Толик посмотрел на меня, улыбнулся вдруг уголком губ, клычок блеснул и исчез.
— А ей не могут помочь, ты че. Умирает она, Светка-то.
— Но зачем тогда?
— Надежда, — сказал он. — Она хочет жить и верит, что будет жить. А что я ей помогаю лекарства доставать, это ей помогает по утрам просыпаться, помогает не терять чувства жизни.
Мне вспомнилась ее улыбка, когда Толик сказал, что Светке может случиться похоронить и десять Принцев.
Что там у классиков? Ах, обмануть меня не трудно! Я сам обманываться рад!
— Значит, ты подсовываешь ей плацебо? — спросила я.
— Да ну не. Там ж пачки тогда вскрытые будут, в пи…пень такое надо. Просто ее типа лечить отказались уже, бесполезняк, только обезбол, а я сказал, что достану, во, достал.
И я подумала: эта способность угрохать кучу денег на человека, которого не спасти, единственно на его надежду, отдает какой-то почти небесной чистотой.
А потом я вспомнила, что Толик угрохал кучу денег моих родителей.
Один-один.
— Вы любите ее?
— Конечно.
— Вы спите с ней?
— Ну.
— Зачем?
Толик молчал, грыз очередную сигарету. Не выглядело так, словно ему неловко. О моем вопросе Толик, казалось, забыл, во всяком случае, пока огонек его сигареты не потушила очередная капля дождя.
— Забычковалась, мать ее.
— Толик, зачем?
— Да потому что ей это нужно. Кому за продуктами ходить, кому, не знаю, собаку выгулять, а кому хер. Ей надо, а я могу это дать.
Он еще помолчал и добавил:
— Ну, и изголодался я по этому делу страшно. Мне тоже надо.
Уж не знаю, кому из них больше было надо.
Вы думаете, это единственная пошлая история про раковую больную в моей жизни? А вот и нет.
Как-то мой дядя Женя рассказывал мне, будучи, естественно, очень пьяным про Сюзанну.
С Сюзанной они познакомились в клубе, провели вместе три дня, трахаясь и долбая кокаин, после этого решили поехать за город к каким-то дядиным друзьям, на полпути они остановились, и, далее обстоятельства становятся загадочными, дядя увидел кровь в моче Сюзанны.

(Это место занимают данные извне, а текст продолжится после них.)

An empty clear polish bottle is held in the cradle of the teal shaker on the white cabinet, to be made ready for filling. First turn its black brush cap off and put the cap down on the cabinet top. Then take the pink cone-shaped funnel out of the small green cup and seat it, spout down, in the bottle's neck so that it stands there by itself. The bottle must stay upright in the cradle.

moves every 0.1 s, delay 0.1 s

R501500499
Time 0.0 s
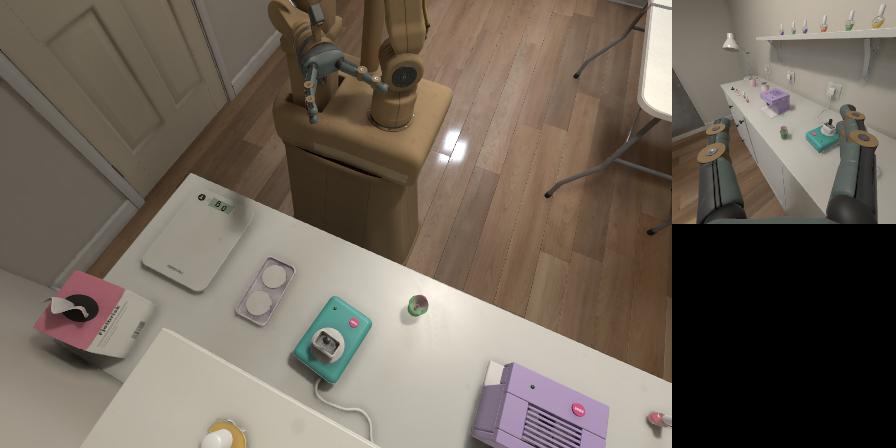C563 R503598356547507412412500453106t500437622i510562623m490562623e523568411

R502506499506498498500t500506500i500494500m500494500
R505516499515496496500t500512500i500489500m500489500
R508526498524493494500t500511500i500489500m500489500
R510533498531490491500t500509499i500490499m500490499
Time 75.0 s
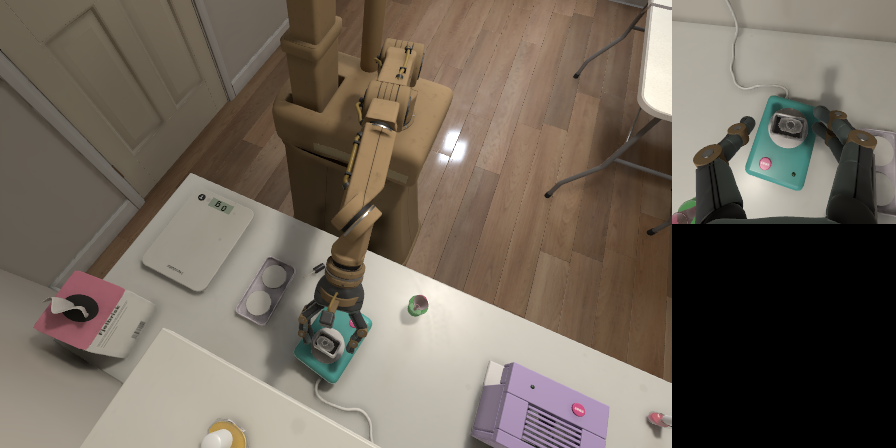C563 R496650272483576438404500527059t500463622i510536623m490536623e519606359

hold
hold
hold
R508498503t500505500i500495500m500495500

Не знаю уж, почему он смотрел на столь интимные процессы и был ли вовлечен в них сексуально, но перепугался не на шутку.
Он пошутил про месячные, на что Сюзанна с улыбкой ответила, что у нее уже год нет месячных.
Дядя сказал:
— А.
А Сюзанна сказала:
— У меня третья стадия рака почек.
Дядя сказал:
— А.
Сюзанна сказала:
— Решила провести последнее время с пользой.
Она так сказала "последнее время", будто речь шла как минимум об апокалипсисе. Хотя именно об апокалипсисе она и шла — ее крошечном, личном апокалипсисе.
Сюзанна сказала:
— Не хочу, умирая, пожалеть, что не развлеклась как следует.

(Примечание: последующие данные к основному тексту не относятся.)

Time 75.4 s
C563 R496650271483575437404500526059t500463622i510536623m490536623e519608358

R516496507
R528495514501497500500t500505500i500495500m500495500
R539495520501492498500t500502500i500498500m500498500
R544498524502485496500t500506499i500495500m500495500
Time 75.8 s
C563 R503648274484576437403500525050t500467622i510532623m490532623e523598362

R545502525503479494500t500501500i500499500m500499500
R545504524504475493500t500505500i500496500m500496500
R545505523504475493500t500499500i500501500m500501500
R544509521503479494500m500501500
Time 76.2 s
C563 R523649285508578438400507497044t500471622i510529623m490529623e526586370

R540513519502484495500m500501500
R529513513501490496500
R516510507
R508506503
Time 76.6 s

Как оказалось, отрывная Сюзанна, способная снюхать грамм кокса за ночь, прежде наркотики не пробовала. И вообще работала в библиотеке.

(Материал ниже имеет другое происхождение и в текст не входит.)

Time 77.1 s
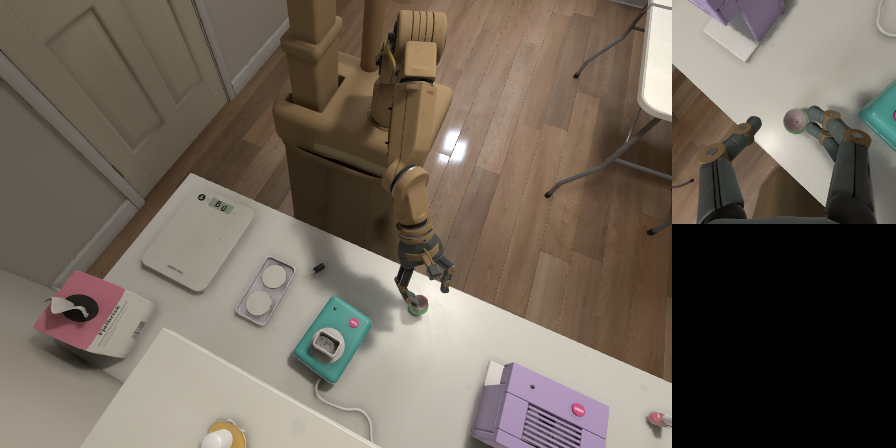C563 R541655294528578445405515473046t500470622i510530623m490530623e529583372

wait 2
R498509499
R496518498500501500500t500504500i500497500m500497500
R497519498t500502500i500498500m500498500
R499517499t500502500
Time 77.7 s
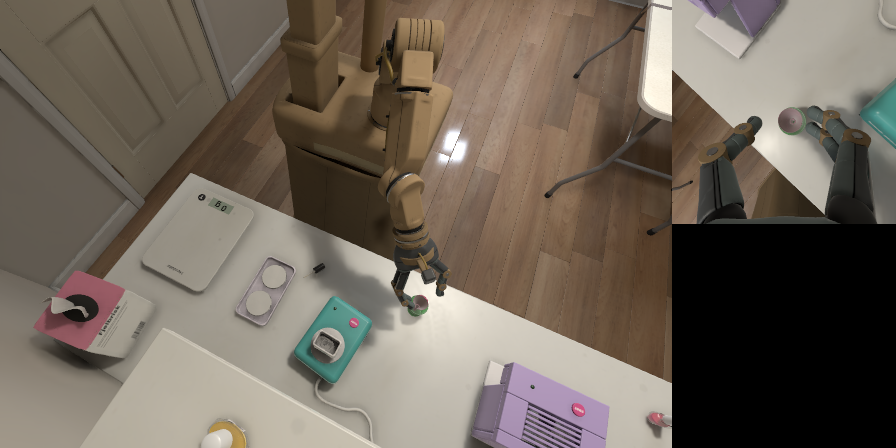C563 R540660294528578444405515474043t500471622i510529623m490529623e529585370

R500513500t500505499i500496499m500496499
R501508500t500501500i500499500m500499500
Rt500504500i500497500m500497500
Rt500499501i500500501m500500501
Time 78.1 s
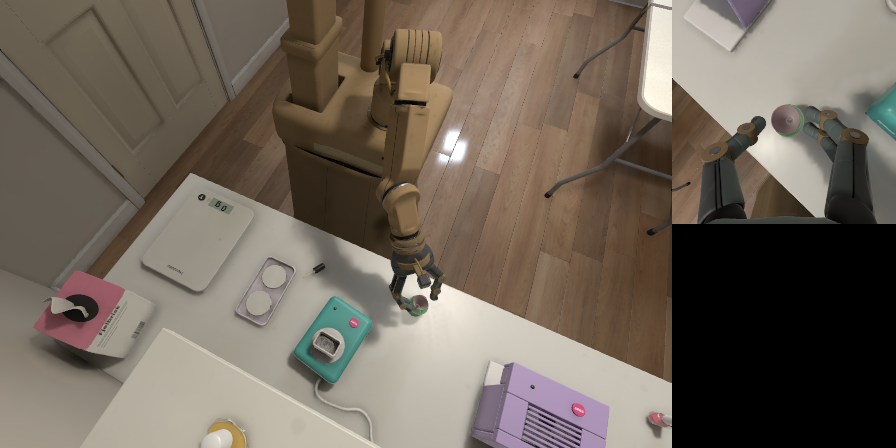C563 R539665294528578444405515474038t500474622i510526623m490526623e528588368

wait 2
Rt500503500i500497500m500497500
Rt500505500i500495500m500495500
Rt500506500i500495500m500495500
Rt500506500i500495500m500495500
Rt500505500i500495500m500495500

В машине у дяди Жени она начала терять сознание.
Когда они приехали в больницу, выяснилось, что Сюзанне необходима пересадка почки. Дядя Женя крикнул, что готов отдать свою почку, такой он был человек. В крови у него, правда, нашли много чего из того, чем они с Сюзанной закидывались эти три дня.
Пока дядя Женя убеждал врачей сделать ему плазмафарез, Сюзанна умерла.
Выяснилось, что ее звали Лиза Водолазкина.